Genealogia da moral segundo Burgess

No filme, a questão moral é a do embate entre Alex, o indivíduo, e o Estado, que o condiciona a ser bom

ANTONIO GONÇALVES FILHO,

09 de novembro de 2012 | 19h13

Assistir ao filme Laranja Mecânica, de Stanley Kubrick, em Nova York, há 40 anos, foi para o inglês Anthony Burgess (1917-1993) uma experiência incomum, conta o escritor num dos textos que complementam a edição especial dos 50 anos do romance pela Editora Aleph, ao lado de uma entrevista inédita sua e do ensaio A Condição Mecânica, de 1973, reproduzido acima e publicado antes na edição de 4 de junho passado da revista The New Yorker. Burgess, que, em 1972, começava a escrever um livro sobre a vida de Cristo, saiu do filme com a certeza de que Kubrick havia feito uma "reinterpretação radical" de seu livro.

O filme, com efeito, caminha em outra direção, até porque adota como referência a edição americana, que suprime o último (21.º) capítulo da obra, sobre a reabilitação do jovem Alex e seus planos para o futuro – encontrar uma boa garota para ser a mãe de seu filho e casar. A juventude, diz o próprio Alex na penúltima página, "precisa acabar". Ela, afinal, significa o que Shakespeare diz no terceiro ato de Conto de Inverno: apenas uma passagem para a maturidade que seria melhor esquecer.

O delinquente Alex tem bons motivos para desejar esquecer sua juventude. Sociopata violento, só usa sua energia para chutar, espancar, estuprar, esfaquear, humilhar e destruir. O leitor mal termina de ler as primeiras páginas do romance e Alex, um garoto de 15 anos, acompanhado de um trio infernal, já cometeu mais crimes do que suporta o Código Penal. Adepto da ultraviolência, Alex, esse avô dos punks e skinheads, é o próprio narrador de sua história, passando por cima do autor para impor sua genealogia da moral, em tudo contrastante com a formação agostiniana de Burgess.

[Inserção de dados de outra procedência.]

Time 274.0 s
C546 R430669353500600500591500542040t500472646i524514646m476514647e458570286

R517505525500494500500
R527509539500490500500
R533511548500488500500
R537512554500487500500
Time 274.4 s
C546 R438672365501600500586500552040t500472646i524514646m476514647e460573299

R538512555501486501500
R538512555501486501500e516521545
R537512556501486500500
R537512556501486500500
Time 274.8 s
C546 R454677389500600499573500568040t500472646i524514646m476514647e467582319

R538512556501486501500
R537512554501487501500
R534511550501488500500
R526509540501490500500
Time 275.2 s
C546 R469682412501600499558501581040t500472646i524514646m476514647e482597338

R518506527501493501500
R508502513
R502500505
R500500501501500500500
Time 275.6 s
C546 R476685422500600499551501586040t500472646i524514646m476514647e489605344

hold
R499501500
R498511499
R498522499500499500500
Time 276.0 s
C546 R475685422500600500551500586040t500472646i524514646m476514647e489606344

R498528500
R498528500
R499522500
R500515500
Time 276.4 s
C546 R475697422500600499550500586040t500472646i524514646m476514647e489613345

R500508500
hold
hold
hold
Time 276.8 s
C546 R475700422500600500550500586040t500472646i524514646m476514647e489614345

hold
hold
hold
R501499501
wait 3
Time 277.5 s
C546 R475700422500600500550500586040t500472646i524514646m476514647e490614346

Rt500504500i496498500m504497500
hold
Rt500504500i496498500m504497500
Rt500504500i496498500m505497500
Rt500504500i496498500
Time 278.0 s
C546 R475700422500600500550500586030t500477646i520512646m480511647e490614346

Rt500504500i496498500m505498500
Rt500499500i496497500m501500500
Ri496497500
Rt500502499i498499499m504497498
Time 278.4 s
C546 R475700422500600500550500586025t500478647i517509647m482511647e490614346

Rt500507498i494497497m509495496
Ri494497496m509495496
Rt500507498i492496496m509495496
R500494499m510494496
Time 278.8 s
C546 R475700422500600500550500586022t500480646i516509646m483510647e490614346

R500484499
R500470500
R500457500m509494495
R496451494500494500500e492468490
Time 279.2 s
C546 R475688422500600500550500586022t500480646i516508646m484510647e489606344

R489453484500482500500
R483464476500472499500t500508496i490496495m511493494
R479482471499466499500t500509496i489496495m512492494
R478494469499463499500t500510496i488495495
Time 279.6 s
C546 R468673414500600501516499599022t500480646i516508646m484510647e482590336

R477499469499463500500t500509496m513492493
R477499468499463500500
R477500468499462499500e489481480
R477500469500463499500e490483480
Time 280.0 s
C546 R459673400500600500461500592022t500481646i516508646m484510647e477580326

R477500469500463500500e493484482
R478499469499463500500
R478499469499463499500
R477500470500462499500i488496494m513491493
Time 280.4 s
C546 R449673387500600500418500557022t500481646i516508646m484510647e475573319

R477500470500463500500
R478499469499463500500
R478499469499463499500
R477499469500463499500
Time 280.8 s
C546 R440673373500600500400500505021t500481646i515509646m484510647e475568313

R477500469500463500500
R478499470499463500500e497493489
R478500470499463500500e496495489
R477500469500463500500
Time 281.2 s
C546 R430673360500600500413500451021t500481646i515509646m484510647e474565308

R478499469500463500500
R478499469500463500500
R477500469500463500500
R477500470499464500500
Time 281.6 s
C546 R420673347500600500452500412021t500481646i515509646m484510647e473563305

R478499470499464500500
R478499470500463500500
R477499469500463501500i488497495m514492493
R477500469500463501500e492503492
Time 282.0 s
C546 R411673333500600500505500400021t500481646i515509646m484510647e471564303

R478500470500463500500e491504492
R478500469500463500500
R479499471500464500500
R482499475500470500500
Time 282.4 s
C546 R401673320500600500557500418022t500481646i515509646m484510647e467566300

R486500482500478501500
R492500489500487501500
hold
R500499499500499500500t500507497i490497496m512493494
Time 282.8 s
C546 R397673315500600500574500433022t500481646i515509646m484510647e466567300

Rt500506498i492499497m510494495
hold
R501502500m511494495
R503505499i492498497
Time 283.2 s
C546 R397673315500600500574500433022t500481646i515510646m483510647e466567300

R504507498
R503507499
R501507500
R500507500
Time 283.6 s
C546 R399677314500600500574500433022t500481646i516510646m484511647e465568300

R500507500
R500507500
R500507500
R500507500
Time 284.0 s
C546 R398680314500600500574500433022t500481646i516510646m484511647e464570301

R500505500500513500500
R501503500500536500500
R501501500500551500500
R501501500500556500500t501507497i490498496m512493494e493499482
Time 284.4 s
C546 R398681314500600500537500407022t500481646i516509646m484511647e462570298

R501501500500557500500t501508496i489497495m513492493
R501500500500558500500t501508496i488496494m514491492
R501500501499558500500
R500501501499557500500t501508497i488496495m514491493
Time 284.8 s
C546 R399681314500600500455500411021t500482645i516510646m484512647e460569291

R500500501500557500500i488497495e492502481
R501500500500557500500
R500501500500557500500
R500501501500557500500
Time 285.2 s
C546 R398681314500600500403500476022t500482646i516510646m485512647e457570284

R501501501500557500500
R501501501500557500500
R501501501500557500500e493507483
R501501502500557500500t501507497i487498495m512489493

Nos anos 1960, preocupado com a criminalidade crescente na Inglaterra, ele se dispôs a analisar o comportamento antissocial de jovens violentos, revoltados com os rumos do mundo no pós-guerra. No texto Geleia Mecânica (incluído no livro e publicado em 1972, ano em que saiu Laranja Mecânica), o escritor assume que sua intenção, ao escrever a obra, era mesmo a de que ela fosse "uma espécie de tratado, até um sermão, sobre a importância do poder de escolha".

Antes de tudo, o romance deveria ser uma parábola teológica sobre a lavagem cerebral desse delinquente diabólico que chuta um velho na rua, estupra a mulher de um professor, espanca seus companheiros de gangue, esfaqueia rivais e violenta uma artista com uma escultura fálica. Burgess diz que a sua parábola (e também a de Kubrick) se apoia na lógica de que o ato de maldade definitivo é o da desumanização. É preferível, argumenta o autor, ter um mundo de violência assumida (como um ato de vontade) do que um mundo condicionado a ser bom ou inofensivo, seguindo os preceitos behavioristas de B.F. Skinner.

Contestando Skinner, Burgess diz que "restringir o livre-arbítrio é o verdadeiro pecado contra o Espírito Santo". Laranja Mecânica é, portanto, um drama teológico, pois, quando Alex é impedido à força de cometer atos de maldade, "forçosamente fica incapacitado, pela lavagem cerebral, de praticar atos de bondade, pois ambos dependem do que Santo Agostinho chamou de livre-arbítrio", justifica o autor. É o poder da escolha moral que nos faz humanos.

Alex, tanto no livro como no filme, não deixa de ser mau por escolha, mas por imposição do Estado. Ao chegar à prisão onde está o delinquente, que cumpre pena por assassinato, um ministro faz dele cobaia de uma terapia experimental para reabilitação de criminosos, desenvolvida pelo governo. Forçado a ver imagens de violência e a tomar drogas que o deixam nauseado, Alex sai da prisão como um lobotomizado, apenas para encarar suas vítimas e passar pela mesma via-crúcis nas mãos desses algozes sedentos de justiça.

Kubrick nada tinha a ver com o cristianismo de Burgess, horrorizado com a visão de uma sociedade robotizada, mecânica como a laranja de seu título. No filme, a questão moral é a do embate entre Alex, o indivíduo, e o Estado, que o condiciona a ser bom. Como Kubrick era um cineasta, e não escritor, interessavam a ele imagens brutais, o choque – e ele não hesita ao reduzir as vítimas de Alex a caricaturas ridículas, tão ou mais repulsivas do que o próprio. A imoralidade do delinquente encontra, enfim, na sociedade permissiva, a sua mais completa tradução.